Middlebury
- Full name: The Middlebury College Rugby Club
- Union: New England RFU
- Nickname: The Blue
- Founded: 1972; 54 years ago
- Ground: Middlebury, Vermont
- President: Cole Siefer
- Coach: Kerry Wiebe
- League: New England Rugby Football Union Small College Conference
| 1st kit | 2nd kit |

Official website
- www.themcrc.com

= Middlebury College Rugby Club =

Middlebury College Rugby Club is the Small College rugby union team of Middlebury College, located in Middlebury, Vermont. Also known as The MCRC, the club competes in the New England Rugby Football Union.

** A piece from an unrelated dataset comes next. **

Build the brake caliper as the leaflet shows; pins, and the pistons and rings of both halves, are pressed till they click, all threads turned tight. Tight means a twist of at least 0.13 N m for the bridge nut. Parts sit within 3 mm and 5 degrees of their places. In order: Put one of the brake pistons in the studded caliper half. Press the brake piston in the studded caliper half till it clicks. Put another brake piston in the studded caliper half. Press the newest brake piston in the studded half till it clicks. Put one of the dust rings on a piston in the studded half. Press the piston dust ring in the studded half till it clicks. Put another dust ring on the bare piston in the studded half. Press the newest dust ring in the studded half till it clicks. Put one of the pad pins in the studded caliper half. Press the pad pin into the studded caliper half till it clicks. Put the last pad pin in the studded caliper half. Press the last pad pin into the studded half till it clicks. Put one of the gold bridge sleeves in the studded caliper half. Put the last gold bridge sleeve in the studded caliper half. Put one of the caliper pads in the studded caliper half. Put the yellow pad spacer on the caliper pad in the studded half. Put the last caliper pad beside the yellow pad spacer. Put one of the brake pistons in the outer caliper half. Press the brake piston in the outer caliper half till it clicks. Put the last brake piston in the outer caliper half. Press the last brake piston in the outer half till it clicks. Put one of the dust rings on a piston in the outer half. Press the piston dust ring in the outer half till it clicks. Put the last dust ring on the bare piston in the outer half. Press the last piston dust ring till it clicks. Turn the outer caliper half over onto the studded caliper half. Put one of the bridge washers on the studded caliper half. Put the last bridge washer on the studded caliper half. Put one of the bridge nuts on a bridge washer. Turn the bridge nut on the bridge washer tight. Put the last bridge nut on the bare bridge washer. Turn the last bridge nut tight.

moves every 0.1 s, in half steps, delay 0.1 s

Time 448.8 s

== D II National Champions ==
On May 5, 2007, MCRC beat Arkansas State 38–22 to win the Division II National Championship for the first time in club history. MCRC won the National Championship again in 2009, beating University of Wisconsin 27-11 and finishing the season undefeated.

== Players ==
Joaqin Chica Levy
Jack Maguire
Phi Ngyen (B side captain)
Mau Parr (DJ)
Jem Wilson (Lib)
Leonard Katz
Abe (emperor)
Grady (feb)

== Titles ==

East Coast Rugby Conference Division 1-AA Champions: 2012, 2013

National Division II Champions: 2007, 2009

NERFU Division II Champions: 2001, 2002, 2003, 2005, 2006, 2007, 2008

Northeast Territorial Division II Champions: 2001, 2002, 2008

== "The Blue" ==

"The Blue" originated in the spring of 2008 under coaches Kevin O'Brien and John Phillips. It is a recognition of players that played a minimum of 5 regular season or playoff games for the MCRC A-side. Members of The Blue are responsible for nominating the team's captains for the following season and receive their jersey upon graduation.